Nunatsiaq Online
NEWS: Nunavut March 03, 2016 - 8:30 am

Syllabics versus Roman: Nunavut MLAs debate writing systems

"Many residents identify strongly with the use of syllabics as a way of preserving our language"

SARAH ROGERS
Paul Quassa rises in the Nunavut legislature Mar. 2; “We have not made a decision as to which writing system will be taught in the schools,
Paul Quassa rises in the Nunavut legislature Mar. 2; “We have not made a decision as to which writing system will be taught in the schools," Quassa said Mar. 1 in the legislature, in response to a question from Paulooise Keyootak. (PHOTO BY SARAH ROGERS)

While education officials in Nunavut continue to explore the benefits of changing to Roman orthography as a standard writing system for Inuktut across the territory, people in the Baffin region continue to dig their heels in.

Speaking in the Nunavut Legislative Assembly March 1, Uqqummiut MLA Pauloosie Keyootak said a recent radio call-in show in his home community of Qikiqtarjuaq showed where that community’s residents stand on the debate.

The use of syllabics is an important expression of culture and language, particularly for Baffin Inuit, Keyootak said.

“I recognize that in western Nunavut, some communities have been using Roman orthography for a long time,” he said.

“However, in the Baffin region, many residents identify strongly with the use of syllabics as a way of preserving our language, our culture and our identity.”
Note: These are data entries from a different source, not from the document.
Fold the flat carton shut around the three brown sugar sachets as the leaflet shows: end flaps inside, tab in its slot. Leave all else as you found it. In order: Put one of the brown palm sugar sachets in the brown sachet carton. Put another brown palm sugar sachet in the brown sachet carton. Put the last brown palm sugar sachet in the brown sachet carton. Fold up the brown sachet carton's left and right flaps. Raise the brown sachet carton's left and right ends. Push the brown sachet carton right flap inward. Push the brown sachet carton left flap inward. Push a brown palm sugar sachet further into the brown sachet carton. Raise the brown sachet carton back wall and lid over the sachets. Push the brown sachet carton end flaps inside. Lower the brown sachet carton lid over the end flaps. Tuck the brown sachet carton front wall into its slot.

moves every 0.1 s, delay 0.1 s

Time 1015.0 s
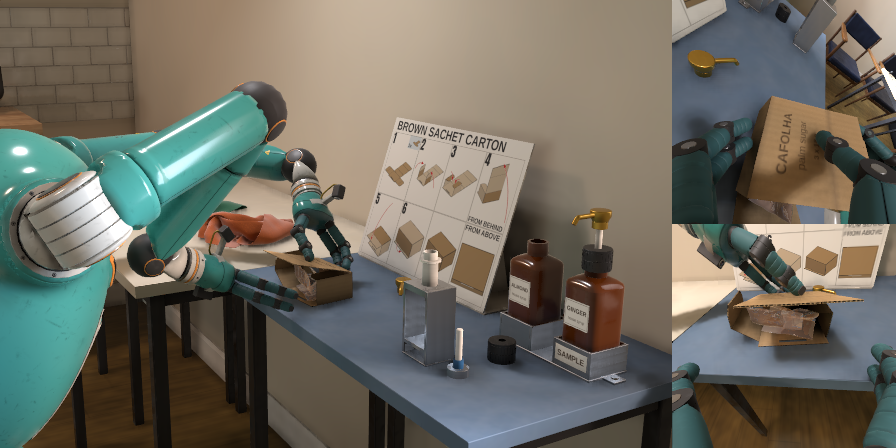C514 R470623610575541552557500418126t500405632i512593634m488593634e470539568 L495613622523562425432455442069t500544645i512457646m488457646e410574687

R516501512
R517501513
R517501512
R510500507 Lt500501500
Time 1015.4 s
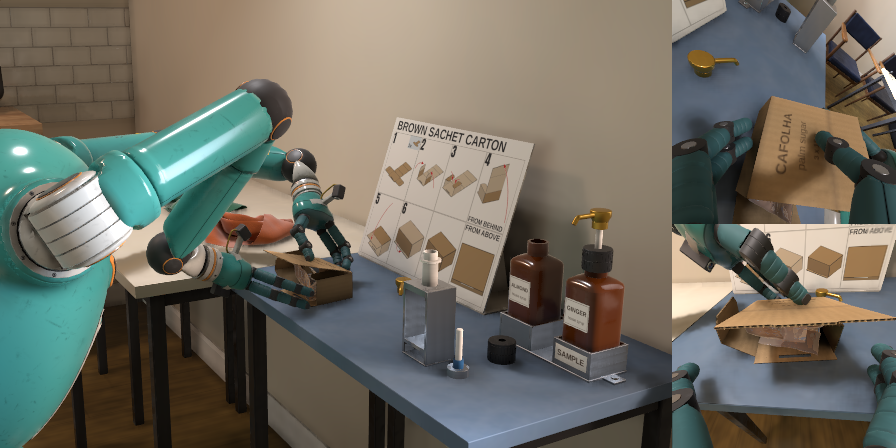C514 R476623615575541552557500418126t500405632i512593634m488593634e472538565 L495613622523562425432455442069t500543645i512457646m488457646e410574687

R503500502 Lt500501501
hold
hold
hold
Keyootak’s constituents fear the Roman writing system will weaken the use of Inuktitut over time, he said.

Nunavut’s education department has been looking at standardizing the Inuktut writing system in the territory’s schools with a focus on the feasibility of using a Roman writing system.

Last year, Education Minister Paul Quassa told the legislature that the Roman writing system has “the potential to build an environment where students would be better equipped for learning more than one language.”

But education officials have yet to decide to go that route, Quassa said March 1.

“We have not made a decision as to which writing system will be taught in the schools,” Quassa said. “[Roman orthography] is already being taught, along with our syllabic system, starting at Grade 4.”

“But I keep saying that the education, no matter where in Nunavut, should be more unified and standardized,” Quassa added. “We should have standardized education in Nunavut because it’s not standardized. When it’s standardized, we have fewer problems.”

During a summit hosted last summer by Inuit Tapiriit Kanatami, its Atausiq Inuktut Titirausiq group recommended a shift to Roman orthography for all written Inuktut.

The draft also recommended that the syllabics system continue to be taught in higher grades in communities where syllabics have traditionally been used.